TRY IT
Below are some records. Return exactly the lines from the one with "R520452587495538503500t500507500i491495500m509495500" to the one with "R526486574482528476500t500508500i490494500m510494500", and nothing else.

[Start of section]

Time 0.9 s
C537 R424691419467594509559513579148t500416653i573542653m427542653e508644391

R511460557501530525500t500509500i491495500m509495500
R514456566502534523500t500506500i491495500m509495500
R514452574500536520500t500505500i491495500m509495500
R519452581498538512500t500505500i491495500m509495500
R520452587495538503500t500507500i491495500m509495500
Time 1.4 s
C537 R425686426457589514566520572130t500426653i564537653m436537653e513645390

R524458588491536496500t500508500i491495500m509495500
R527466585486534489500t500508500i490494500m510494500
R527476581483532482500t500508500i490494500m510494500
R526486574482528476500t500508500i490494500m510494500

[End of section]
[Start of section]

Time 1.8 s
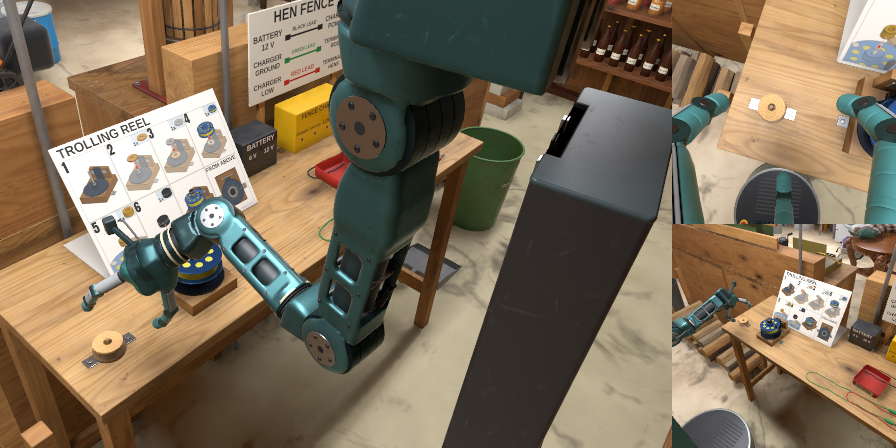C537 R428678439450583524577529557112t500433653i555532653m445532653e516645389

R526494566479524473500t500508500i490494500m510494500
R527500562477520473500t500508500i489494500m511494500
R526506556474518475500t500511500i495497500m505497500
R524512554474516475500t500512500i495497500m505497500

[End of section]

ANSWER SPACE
R520452587495538503500t500507500i491495500m509495500
Time 1.4 s
C537 R425686426457589514566520572130t500426653i564537653m436537653e513645390

R524458588491536496500t500508500i491495500m509495500
R527466585486534489500t500508500i490494500m510494500
R527476581483532482500t500508500i490494500m510494500
R526486574482528476500t500508500i490494500m510494500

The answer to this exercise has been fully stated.